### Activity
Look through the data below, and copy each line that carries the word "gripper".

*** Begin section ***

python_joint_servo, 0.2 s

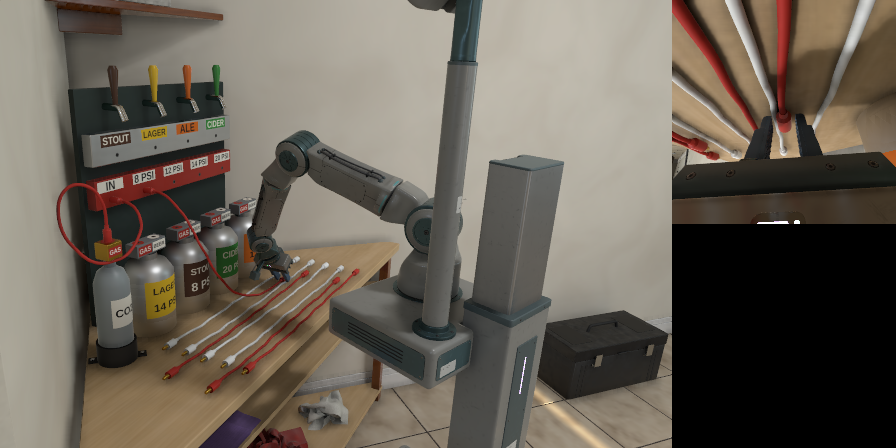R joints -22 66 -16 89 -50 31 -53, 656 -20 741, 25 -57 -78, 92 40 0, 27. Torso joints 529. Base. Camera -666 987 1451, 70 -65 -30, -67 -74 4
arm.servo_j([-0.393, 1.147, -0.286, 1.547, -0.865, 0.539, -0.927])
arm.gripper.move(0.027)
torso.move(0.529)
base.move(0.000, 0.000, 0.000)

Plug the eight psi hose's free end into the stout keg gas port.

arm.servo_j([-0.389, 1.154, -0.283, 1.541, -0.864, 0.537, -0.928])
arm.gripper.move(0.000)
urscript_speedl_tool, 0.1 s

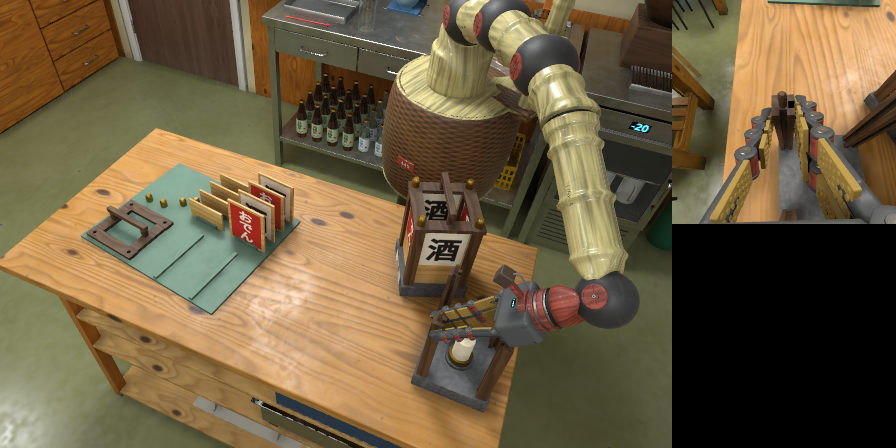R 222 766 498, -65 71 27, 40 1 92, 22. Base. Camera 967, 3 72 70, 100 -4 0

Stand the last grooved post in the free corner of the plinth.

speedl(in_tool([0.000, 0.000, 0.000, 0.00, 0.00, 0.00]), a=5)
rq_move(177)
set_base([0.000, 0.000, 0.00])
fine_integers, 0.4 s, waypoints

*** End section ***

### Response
arm.gripper.move(0.027)
arm.gripper.move(0.000)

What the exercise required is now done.